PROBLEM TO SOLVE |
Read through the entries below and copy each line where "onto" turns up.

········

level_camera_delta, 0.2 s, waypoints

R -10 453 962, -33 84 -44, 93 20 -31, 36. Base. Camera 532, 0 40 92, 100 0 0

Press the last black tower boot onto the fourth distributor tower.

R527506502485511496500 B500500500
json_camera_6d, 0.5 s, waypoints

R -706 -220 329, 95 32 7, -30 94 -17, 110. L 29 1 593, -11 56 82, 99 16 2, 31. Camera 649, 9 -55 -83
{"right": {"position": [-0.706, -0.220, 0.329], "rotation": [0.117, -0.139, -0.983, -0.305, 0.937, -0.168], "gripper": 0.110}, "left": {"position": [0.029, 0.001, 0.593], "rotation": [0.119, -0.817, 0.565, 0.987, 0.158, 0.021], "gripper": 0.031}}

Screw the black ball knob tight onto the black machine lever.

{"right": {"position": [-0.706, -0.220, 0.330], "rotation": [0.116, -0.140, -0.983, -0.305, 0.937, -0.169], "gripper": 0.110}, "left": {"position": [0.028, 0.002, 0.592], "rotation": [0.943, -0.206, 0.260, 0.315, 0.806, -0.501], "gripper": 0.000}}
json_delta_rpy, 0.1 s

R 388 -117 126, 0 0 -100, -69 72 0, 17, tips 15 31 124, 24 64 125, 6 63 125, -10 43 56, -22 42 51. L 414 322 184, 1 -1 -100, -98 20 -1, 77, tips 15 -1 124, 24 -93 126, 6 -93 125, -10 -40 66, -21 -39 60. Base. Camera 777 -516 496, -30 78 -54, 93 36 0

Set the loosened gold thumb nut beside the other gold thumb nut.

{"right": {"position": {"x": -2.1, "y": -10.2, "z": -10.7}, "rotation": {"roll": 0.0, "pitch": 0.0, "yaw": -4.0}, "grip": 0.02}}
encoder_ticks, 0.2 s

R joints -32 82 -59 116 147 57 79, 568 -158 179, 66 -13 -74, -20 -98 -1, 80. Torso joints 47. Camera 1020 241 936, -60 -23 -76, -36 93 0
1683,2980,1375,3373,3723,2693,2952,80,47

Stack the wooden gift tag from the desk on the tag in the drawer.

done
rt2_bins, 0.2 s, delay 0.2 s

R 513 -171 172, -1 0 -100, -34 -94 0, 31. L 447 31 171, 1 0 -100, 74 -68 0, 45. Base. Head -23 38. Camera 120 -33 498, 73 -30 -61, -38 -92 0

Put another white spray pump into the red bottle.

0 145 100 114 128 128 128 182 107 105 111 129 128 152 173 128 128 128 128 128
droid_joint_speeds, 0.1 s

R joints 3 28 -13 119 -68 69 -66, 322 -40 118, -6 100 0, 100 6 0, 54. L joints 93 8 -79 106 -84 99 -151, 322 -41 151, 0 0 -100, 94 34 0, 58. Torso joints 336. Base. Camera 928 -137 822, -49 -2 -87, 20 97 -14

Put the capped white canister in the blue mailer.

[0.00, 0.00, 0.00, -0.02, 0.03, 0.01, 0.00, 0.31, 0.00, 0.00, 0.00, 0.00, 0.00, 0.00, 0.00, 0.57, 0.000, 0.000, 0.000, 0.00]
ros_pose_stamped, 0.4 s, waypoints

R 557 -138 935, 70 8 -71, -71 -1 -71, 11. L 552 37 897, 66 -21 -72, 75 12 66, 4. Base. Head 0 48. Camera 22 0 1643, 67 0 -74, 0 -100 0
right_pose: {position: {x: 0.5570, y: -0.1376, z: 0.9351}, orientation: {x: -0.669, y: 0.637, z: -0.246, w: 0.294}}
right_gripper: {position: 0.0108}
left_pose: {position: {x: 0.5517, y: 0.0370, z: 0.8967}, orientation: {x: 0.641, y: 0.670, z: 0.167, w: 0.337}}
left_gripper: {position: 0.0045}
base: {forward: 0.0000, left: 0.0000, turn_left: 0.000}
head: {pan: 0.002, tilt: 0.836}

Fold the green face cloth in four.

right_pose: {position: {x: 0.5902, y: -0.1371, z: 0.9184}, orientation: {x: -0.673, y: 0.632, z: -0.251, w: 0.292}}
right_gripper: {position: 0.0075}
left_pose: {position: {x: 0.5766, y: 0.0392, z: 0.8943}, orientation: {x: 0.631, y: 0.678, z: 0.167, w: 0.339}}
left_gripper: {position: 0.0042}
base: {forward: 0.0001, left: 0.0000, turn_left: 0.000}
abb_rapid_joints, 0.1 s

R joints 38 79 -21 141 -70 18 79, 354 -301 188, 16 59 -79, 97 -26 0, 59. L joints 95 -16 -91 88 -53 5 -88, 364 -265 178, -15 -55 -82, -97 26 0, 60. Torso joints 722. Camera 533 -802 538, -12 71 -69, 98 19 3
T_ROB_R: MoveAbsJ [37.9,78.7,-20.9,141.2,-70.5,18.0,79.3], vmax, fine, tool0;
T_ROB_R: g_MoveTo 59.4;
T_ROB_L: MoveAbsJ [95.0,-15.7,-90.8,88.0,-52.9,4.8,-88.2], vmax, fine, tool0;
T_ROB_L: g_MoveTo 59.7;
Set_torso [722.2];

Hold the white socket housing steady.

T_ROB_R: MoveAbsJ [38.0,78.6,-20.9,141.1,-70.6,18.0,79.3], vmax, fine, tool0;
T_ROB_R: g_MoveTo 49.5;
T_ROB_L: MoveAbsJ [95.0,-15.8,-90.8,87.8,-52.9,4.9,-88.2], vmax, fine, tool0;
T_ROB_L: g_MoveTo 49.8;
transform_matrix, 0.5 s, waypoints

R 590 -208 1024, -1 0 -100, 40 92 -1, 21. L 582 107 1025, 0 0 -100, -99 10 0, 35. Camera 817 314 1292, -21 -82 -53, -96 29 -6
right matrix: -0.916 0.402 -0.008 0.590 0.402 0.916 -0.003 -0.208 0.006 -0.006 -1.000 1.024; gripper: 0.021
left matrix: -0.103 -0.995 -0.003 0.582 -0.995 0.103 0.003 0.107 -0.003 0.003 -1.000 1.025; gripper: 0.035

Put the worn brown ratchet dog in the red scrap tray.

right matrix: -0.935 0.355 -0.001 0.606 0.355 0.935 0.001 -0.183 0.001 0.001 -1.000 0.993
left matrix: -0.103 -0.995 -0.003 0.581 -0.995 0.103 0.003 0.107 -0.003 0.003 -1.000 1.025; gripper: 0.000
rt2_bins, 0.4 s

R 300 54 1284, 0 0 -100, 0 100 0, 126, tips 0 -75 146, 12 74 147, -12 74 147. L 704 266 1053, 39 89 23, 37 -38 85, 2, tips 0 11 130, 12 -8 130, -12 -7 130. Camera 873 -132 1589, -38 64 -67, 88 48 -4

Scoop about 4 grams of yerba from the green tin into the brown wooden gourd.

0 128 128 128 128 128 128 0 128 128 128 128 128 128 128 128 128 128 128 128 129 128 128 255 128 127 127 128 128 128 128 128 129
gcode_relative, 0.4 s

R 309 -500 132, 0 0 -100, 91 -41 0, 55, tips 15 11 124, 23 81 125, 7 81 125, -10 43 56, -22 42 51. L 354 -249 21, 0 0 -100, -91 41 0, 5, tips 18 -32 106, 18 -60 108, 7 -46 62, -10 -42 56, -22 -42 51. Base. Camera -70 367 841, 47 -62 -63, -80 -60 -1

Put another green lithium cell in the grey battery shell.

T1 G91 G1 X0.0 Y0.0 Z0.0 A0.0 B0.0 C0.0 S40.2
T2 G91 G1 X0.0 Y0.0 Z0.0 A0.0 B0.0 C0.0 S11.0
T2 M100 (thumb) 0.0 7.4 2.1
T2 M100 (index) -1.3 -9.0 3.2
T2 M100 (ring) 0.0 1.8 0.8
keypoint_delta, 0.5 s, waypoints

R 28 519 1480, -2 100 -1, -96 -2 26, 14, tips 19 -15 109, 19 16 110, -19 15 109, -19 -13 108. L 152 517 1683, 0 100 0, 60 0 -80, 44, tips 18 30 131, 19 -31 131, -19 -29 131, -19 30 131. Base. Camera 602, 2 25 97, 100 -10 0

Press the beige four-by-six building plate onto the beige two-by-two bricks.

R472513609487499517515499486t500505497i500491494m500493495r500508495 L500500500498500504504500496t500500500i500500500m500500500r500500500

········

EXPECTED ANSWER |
Press the last black tower boot onto the fourth distributor tower.
Screw the black ball knob tight onto the black machine lever.
Press the beige four-by-six building plate onto the beige two-by-two bricks.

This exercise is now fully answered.